Now as he looks at other cases in Houston for the news team, he believes more men may be freed from Texas prisons. "Josiah Sutton is just the tip of a Texan iceberg," he said. "In Texas, defense lawyers are so poorly funded and so hobbled by procedural barriers, they have been unable to catch serious problems. There are probably many cases similar to this."
Peter Neufeld, who co-directs the Innocence Project at Cardozo Law School in New York, agreed. "Thompson's work is particularly important because he has identified a crack in the Houston Police crime laboratory, which has been the nation's No. 1 pipeline to execution," he said. Neufield also points out that the Sutton case is one of only two cases where DNA evidence also figured in the false conviction. "What happened in Houston could have important ramifications for the broader debate about the fairness of capital punishment."
Defending O.J. Simpson
A UCI criminology professor for 20 years, Thompson is one of the nation's leading authorities on the use -- and abuse -- of DNA evidence in the courtroom. An attorney, he is trained in psychology as well and is interested in jurors' ability to evaluate scientific and statistical data. Most famously, he was one of 12 lawyers that represented O.J. Simpson during his murder trial.

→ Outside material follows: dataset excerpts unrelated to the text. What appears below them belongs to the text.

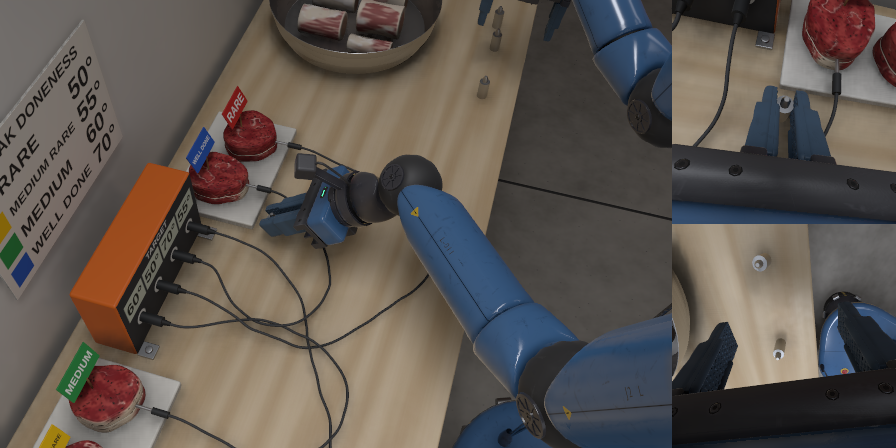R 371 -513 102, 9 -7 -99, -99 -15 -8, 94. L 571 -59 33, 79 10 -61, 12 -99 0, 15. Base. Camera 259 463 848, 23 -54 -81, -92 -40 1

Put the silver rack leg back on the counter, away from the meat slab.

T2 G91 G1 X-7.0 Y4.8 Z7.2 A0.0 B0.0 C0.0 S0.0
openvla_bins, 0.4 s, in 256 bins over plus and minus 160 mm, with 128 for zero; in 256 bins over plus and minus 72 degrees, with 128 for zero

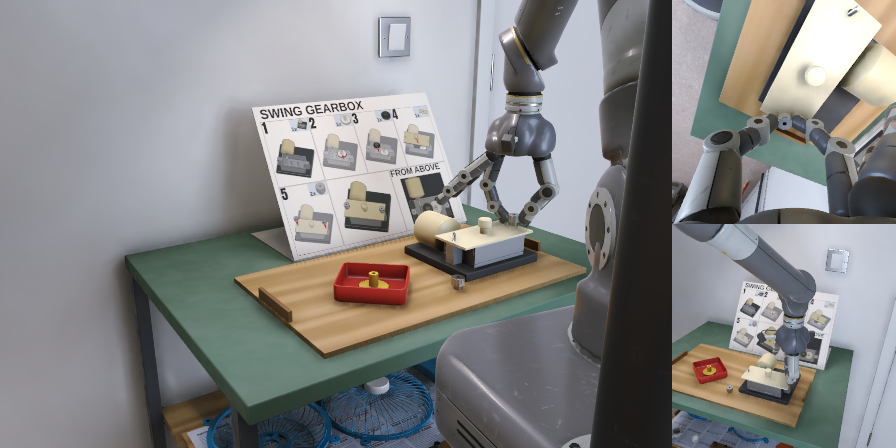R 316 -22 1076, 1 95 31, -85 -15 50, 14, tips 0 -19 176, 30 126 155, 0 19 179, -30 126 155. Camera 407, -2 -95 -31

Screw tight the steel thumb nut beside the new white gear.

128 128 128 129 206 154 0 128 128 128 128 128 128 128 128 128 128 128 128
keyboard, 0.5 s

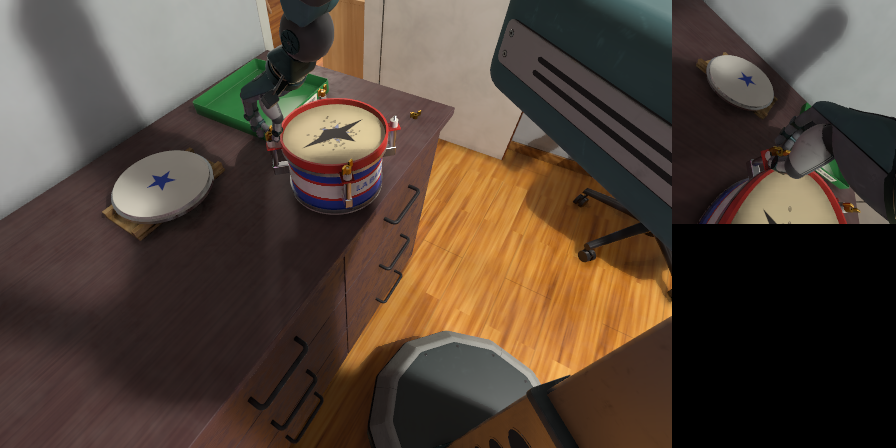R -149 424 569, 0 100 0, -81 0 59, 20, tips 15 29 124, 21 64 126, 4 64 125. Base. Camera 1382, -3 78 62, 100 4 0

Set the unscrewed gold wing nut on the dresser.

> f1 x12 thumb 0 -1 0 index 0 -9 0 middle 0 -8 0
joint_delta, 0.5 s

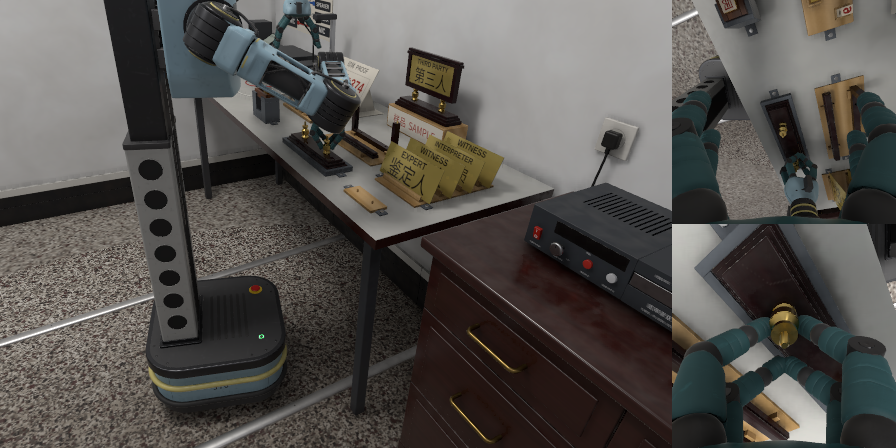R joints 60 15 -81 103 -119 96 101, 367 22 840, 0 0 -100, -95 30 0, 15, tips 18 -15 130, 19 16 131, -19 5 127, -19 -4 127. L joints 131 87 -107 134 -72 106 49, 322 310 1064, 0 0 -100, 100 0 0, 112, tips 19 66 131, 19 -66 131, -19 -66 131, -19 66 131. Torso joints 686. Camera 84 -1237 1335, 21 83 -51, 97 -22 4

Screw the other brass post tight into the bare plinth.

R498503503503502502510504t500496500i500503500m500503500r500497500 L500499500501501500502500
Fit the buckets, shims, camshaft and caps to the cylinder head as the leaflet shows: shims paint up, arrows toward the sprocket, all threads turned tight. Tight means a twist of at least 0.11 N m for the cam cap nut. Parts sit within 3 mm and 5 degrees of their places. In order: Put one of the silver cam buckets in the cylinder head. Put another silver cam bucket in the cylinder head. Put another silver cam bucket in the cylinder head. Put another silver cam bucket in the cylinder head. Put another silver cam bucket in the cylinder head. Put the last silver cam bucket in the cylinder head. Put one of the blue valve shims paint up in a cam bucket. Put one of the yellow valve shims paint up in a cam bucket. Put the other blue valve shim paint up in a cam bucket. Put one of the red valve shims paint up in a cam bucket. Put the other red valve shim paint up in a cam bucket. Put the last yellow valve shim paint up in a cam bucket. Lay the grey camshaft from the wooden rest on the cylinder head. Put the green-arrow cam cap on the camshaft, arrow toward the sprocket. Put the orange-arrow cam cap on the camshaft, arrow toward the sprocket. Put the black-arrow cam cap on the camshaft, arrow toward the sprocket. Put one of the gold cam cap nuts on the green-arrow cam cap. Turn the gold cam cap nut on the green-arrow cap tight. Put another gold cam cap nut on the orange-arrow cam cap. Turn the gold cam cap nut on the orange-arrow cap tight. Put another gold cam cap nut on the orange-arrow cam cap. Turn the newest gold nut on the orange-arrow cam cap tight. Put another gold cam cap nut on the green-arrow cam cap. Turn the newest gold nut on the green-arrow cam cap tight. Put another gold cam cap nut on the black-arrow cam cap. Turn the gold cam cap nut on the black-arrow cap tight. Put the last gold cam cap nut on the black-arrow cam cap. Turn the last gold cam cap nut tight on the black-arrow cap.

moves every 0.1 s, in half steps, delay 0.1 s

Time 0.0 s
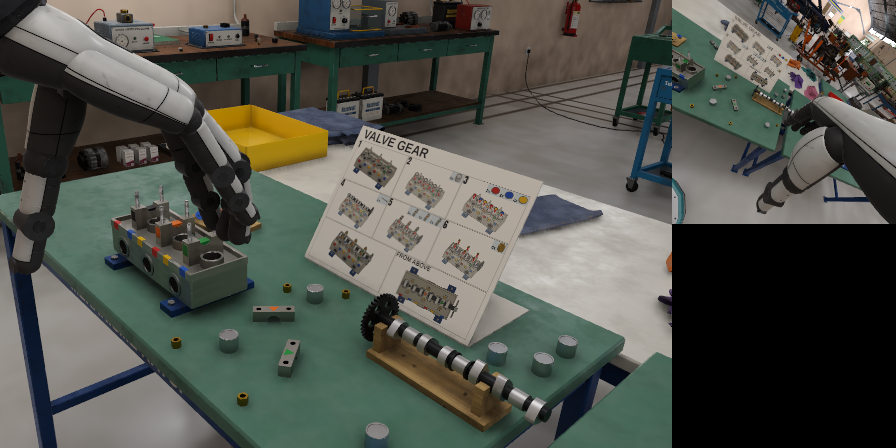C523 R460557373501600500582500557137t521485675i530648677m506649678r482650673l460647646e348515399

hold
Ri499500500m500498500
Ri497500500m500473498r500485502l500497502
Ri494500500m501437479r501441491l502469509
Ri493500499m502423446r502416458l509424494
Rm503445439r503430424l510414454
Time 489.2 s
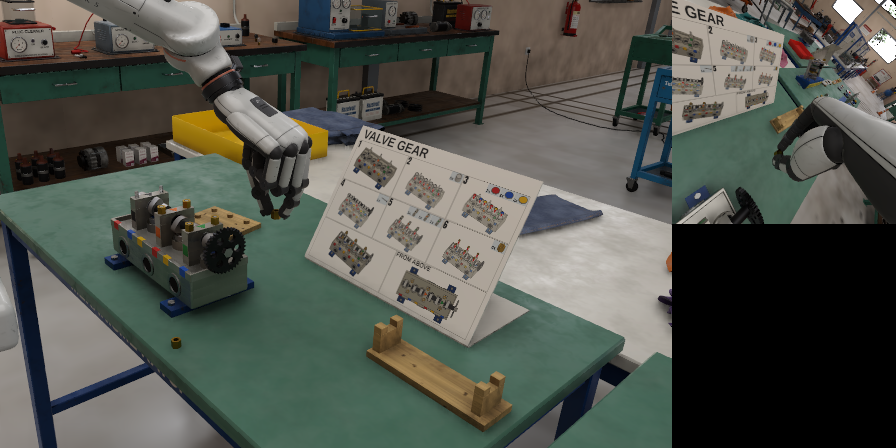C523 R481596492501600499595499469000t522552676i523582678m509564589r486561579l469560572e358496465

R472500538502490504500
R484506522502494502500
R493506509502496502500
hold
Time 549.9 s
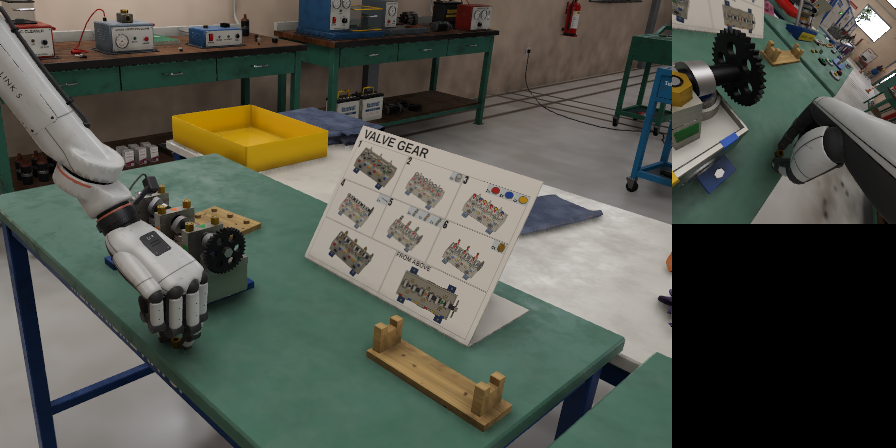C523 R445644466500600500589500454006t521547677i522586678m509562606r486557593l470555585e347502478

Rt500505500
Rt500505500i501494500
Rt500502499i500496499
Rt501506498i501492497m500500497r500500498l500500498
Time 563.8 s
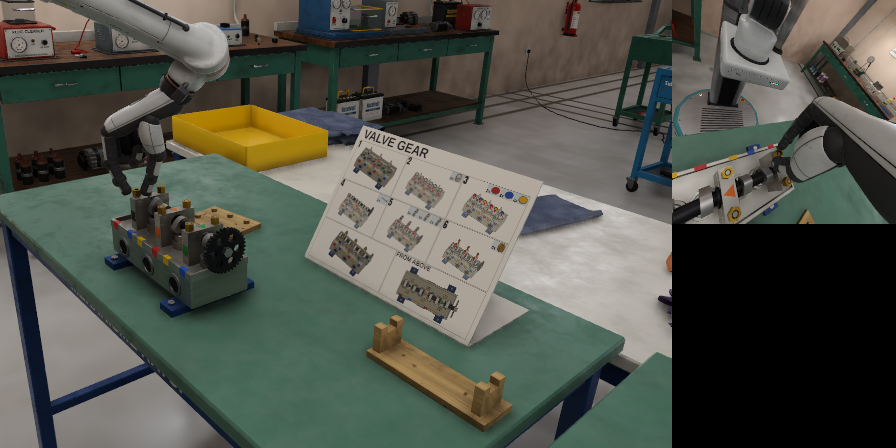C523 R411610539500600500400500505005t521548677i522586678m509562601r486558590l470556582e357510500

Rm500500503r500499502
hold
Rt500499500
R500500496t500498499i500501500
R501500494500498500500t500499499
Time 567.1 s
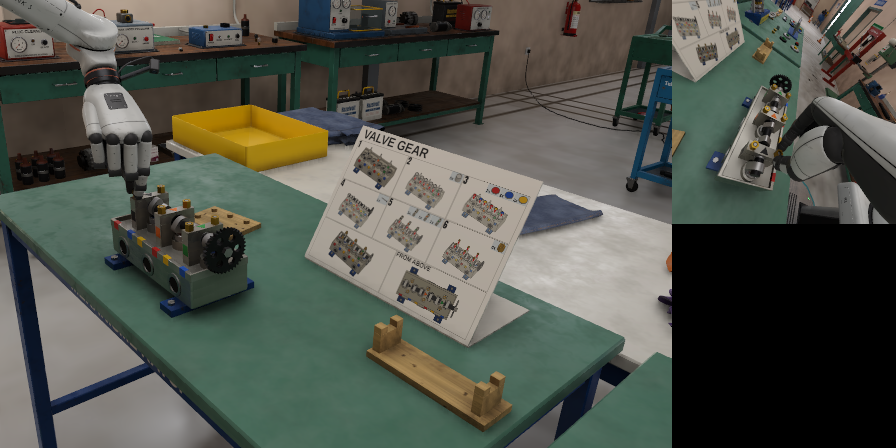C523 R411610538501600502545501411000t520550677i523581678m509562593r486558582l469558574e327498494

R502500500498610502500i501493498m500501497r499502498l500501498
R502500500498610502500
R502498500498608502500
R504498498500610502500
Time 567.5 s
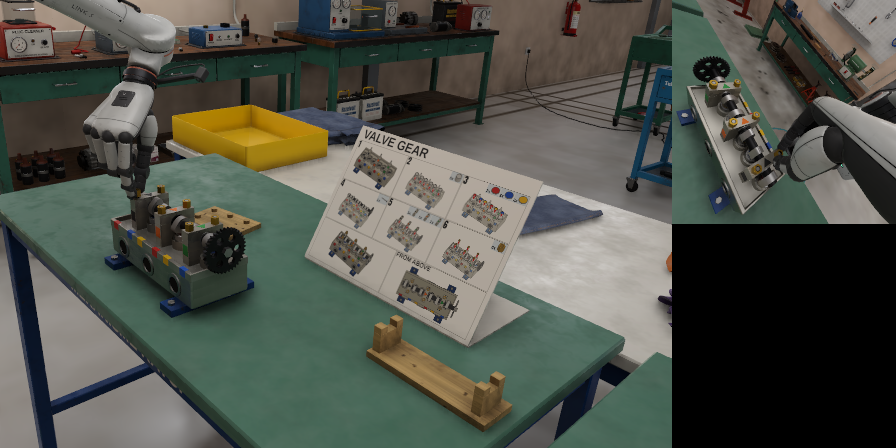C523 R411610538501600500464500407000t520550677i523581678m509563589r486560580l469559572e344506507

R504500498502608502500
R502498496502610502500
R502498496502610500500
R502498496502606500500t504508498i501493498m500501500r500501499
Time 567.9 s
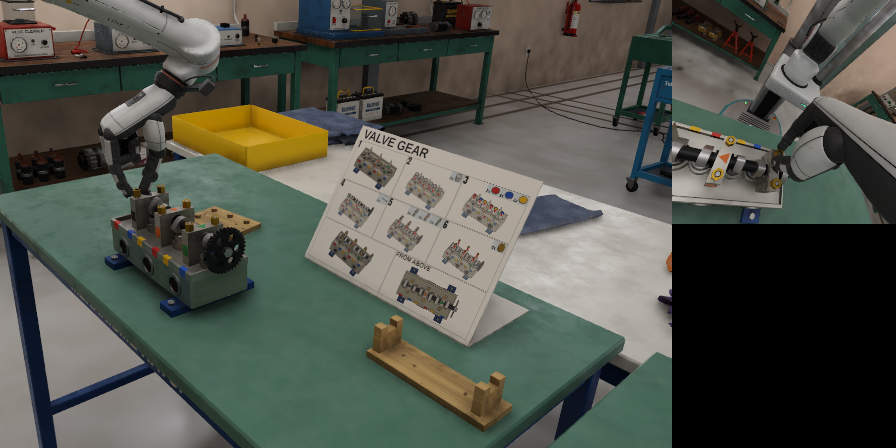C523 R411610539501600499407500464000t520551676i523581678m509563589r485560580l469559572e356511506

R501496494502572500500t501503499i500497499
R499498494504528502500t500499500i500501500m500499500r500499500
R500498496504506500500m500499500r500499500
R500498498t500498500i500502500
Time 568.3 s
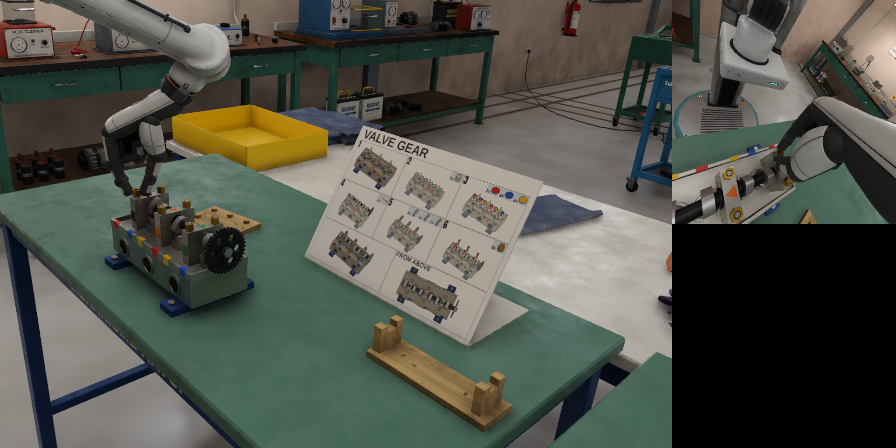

According to Thompson, the Simpson and Sutton case have similarities. While the Simpson case involved a wealth of DNA evidence -- including the notorious blood trail leading from the crime scene as well as the "famed" bloody glove -- at issue was the competence of the Los Angeles crime laboratory. For example, while collecting and handling DNA samples during the Simpson case, a lab technician spilled a vial of Simpson's blood on his fingers right before handling the glove that later was found to contain traces of Simpson's DNA. "Although the technical difficulties and discrepancies with the DNA evidence in the Simpson case were not well explained or reported by the media, they did provide a basis on which a reasonable jury could have rejected much of the evidence," Thompson said.
As a professor at UCI, Thompson's research has focused on the use of forensic DNA tests and other mathematical and scientific evidence in jury trials. He also has studied the use in trials of hearsay and character evidence and the testimony of children.